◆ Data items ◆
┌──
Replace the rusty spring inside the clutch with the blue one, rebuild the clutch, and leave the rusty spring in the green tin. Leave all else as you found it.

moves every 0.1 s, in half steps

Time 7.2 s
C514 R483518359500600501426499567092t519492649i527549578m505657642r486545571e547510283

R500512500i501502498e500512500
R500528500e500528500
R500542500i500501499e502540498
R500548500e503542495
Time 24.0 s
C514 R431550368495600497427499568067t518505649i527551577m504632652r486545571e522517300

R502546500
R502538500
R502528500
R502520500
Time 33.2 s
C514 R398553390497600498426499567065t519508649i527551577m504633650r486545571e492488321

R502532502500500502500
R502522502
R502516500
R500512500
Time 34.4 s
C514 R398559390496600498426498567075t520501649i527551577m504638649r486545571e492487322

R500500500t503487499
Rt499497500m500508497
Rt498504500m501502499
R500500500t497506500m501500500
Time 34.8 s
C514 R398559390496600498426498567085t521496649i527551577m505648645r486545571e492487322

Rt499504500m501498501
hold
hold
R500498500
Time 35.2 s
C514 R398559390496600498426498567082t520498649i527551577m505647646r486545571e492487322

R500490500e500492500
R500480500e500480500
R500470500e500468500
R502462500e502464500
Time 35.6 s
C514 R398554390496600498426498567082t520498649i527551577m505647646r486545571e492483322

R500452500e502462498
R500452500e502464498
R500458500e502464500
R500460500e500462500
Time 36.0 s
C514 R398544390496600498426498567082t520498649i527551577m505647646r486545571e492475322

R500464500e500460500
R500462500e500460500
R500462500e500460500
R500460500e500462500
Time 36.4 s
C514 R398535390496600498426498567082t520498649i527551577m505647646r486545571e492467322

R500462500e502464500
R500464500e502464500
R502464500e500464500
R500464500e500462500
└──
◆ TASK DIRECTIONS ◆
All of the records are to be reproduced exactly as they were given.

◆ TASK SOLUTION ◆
Replace the rusty spring inside the clutch with the blue one, rebuild the clutch, and leave the rusty spring in the green tin. Leave all else as you found it.

moves every 0.1 s, in half steps

Time 7.2 s
C514 R483518359500600501426499567092t519492649i527549578m505657642r486545571e547510283

R500512500i501502498e500512500
R500528500e500528500
R500542500i500501499e502540498
R500548500e503542495
Time 24.0 s
C514 R431550368495600497427499568067t518505649i527551577m504632652r486545571e522517300

R502546500
R502538500
R502528500
R502520500
Time 33.2 s
C514 R398553390497600498426499567065t519508649i527551577m504633650r486545571e492488321

R502532502500500502500
R502522502
R502516500
R500512500
Time 34.4 s
C514 R398559390496600498426498567075t520501649i527551577m504638649r486545571e492487322

R500500500t503487499
Rt499497500m500508497
Rt498504500m501502499
R500500500t497506500m501500500
Time 34.8 s
C514 R398559390496600498426498567085t521496649i527551577m505648645r486545571e492487322

Rt499504500m501498501
hold
hold
R500498500
Time 35.2 s
C514 R398559390496600498426498567082t520498649i527551577m505647646r486545571e492487322

R500490500e500492500
R500480500e500480500
R500470500e500468500
R502462500e502464500
Time 35.6 s
C514 R398554390496600498426498567082t520498649i527551577m505647646r486545571e492483322

R500452500e502462498
R500452500e502464498
R500458500e502464500
R500460500e500462500
Time 36.0 s
C514 R398544390496600498426498567082t520498649i527551577m505647646r486545571e492475322

R500464500e500460500
R500462500e500460500
R500462500e500460500
R500460500e500462500
Time 36.4 s
C514 R398535390496600498426498567082t520498649i527551577m505647646r486545571e492467322

R500462500e502464500
R500464500e502464500
R502464500e500464500
R500464500e500462500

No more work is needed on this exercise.